Friday, June 1, 2012

Talking To Your Children About Sex, Part II

In an earlier post, I gave some advice about how to broach the subject of sex with your children. That post focused mostly on things like telling your kids where babies come from in terms they will understand, but now I'm going to take a different angle.

By the time our kids are tweens or teenagers, they usually have a good idea about what sex is in the biological sense. But what about the psychological aspects? How can we talk to our kids about morality, responsibility or any of the emotional things that come with having *that* level of intimacy with someone? How can we help them respond to peer pressure regarding sex?

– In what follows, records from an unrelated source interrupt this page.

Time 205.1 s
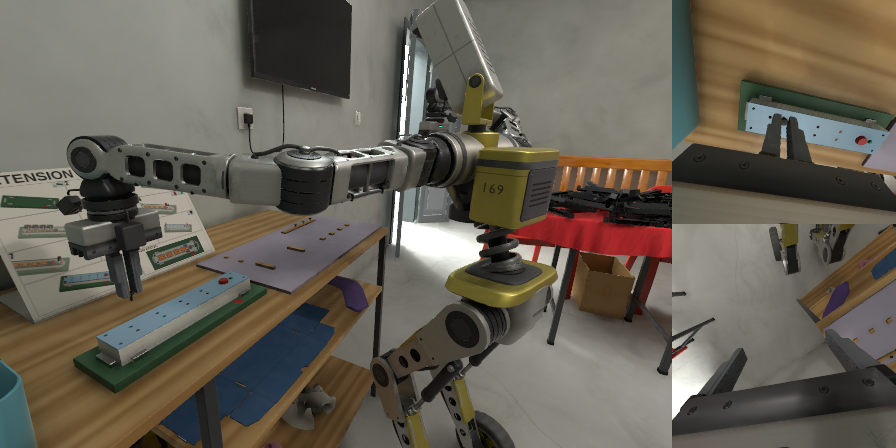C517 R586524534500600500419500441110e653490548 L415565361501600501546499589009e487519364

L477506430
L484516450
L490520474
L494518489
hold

In the other post, I suggested getting your child a book to read and making yourself available for questions 'afterward'. That's good advice here too, but using a different kind of book. Unlike the purely-biological books I mentioned before, find a book that talks about sex from a variety of angles. I think the most helpful book about sex that my mom ever got me was a pamphlet by the late Ann Landers called, 'Sex and the Teenager'. If you haven't read anything by her, Ann Landers was a nationally-syndicated advice columnist who was compassionate but had no problems 'telling it like it is'. Such books can be a very good 'jumping-off' point for discussions.

Set clear boundaries. Be clear about what is acceptable and what is not. Make sure you know where your kids are at all times and that an adult will be around. Don't allow them to spend a lot of unsupervised time with the opposite sex until you know they are mature and responsible enough to make the right choices. Know their friends, and their friends' parents. Support them spending time with people who are good influences on them, and discourage them from hanging out with people who are not.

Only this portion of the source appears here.